Manu Apeh

Personal information
- Full name: Emmanuel Apeh
- Date of birth: 25 October 1996 (age 29)
- Place of birth: Kaduna, Nigeria
- Height: 1.80 m (5 ft 11 in)
- Position: Striker

Team information
- Current team: F.C. Kiryat Yam
- Number: 99

Youth career
- SamVic Academy

Senior career*
- Years: Team / Apps / (Gls)
- 2015–2016: Alcalá B / 12 / (10)
- 2016: Alcalá / 9 / (4)
- 2016–2017: Lorca B / 37 / (27)
- 2016–2018: Lorca / 30 / (3)
- 2018–2020: Celta B / 47 / (19)
- 2019: Celta / 2 / (0)
- 2020–2022: Tenerife / 39 / (1)
- 2022: → Alcorcón (loan) / 17 / (2)
- 2022–2024: Sabah / 65 / (11)
- 2024–2025: Al Ittihad / 18 / (2)
- 2025–: F.C. Kiryat Yam / 12 / (3)

= Emmanuel Apeh =

Nigerian footballer (born 1996)

Emmanuel "Manu" Apeh (born 25 October 1996) is a Nigerian footballer who plays as a striker for Liga Leumit club F.C. Kiryat Yam.

==Club career==
Born in Kaduna, Apeh was a SamVic Academy youth graduate, and had a failed trial at Inter Milan in August 2014. He made his senior debut with RSD Alcalá's reserve team in 2015, in the regional leagues.

Apeh made his first team debut on 24 March 2016, coming on as a half-time substitute in a 1–5 Tercera División away loss against CD San Fernando de Henares. Three days later he scored his first goal, netting the last in a 2–0 home win against AD Parla.

In July 2016, after scoring four goals in nine matches, Apeh was definitely promoted to Alcalá's main squad; however, he subsequently moved to Lorca FC's B-team also in the fourth division. He made his first team debut for the latter on 17 September, replacing Manuel Onwu in a 1–0 away win against Granada CF B in the Segunda División B championship.

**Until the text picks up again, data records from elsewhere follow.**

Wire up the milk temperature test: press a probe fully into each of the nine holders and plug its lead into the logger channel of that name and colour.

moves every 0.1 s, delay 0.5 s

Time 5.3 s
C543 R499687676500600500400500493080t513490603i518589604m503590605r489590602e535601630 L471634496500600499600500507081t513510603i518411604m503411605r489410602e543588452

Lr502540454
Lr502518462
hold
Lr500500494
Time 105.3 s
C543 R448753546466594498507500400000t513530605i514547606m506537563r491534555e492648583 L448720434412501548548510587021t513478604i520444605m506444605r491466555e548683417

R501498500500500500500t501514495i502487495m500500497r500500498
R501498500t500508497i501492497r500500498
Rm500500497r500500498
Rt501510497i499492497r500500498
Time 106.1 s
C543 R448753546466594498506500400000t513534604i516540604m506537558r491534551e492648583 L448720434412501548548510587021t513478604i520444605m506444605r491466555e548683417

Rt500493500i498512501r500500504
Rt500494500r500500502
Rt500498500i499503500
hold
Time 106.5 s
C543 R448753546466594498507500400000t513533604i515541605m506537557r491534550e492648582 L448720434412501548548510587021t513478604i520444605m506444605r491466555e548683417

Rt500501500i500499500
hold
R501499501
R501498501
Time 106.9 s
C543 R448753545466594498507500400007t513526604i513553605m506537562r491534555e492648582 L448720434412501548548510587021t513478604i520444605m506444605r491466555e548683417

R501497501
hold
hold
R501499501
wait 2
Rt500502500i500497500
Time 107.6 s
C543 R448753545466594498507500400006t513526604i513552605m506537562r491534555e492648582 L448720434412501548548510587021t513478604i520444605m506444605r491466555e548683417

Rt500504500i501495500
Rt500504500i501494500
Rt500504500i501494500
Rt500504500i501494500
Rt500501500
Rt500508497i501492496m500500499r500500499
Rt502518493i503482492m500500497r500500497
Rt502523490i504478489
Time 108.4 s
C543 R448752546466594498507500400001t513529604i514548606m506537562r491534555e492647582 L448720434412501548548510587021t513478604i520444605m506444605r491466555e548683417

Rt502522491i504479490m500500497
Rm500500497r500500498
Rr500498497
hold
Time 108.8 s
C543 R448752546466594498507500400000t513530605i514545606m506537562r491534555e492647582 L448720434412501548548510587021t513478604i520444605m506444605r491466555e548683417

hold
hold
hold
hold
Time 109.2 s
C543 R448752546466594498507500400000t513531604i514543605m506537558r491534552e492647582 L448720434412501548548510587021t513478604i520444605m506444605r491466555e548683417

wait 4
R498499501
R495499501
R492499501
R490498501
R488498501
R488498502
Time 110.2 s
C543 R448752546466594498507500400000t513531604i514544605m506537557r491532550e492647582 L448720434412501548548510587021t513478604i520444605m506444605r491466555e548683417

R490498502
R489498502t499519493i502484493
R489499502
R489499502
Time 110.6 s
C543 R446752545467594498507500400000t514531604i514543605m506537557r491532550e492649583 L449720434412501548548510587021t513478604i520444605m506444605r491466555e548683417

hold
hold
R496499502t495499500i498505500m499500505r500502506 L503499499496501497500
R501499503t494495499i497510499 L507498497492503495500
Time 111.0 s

In April 2017, ahead of a match against Linares Deportivo, Apeh opted not to tell his father's death to his club, and still travelled and played with the senior and the reserve squads. In August, after his team's promotion to Segunda División, he was definitely promoted to the main squad by new manager Curro Torres.

Apeh made his professional debut on 18 August 2017, coming on as a late substitute for Manel Martínez in a 2–0 home win against Cultural y Deportiva Leonesa; he also provided the assist for Carlos Martínez's last goal. He scored his first professional goal on 21 October, netting his team's second in a 2–2 home draw against CD Tenerife.

On 11 July 2018, Apeh joined Celta de Vigo B in the third division. He made his first team – and La Liga – debut the following 27 January, replacing Jozabed in a 1–2 away loss against Real Valladolid.

On 5 August 2020, Apeh agreed to a three-year deal with CD Tenerife in the second level. On 26 January 2022, after being rarely used during the first half of the campaign, he moved on loan to fellow league team AD Alcorcón until June.

On 18 July 2022, Sabah announced the signing of Apeh to a two-year contract.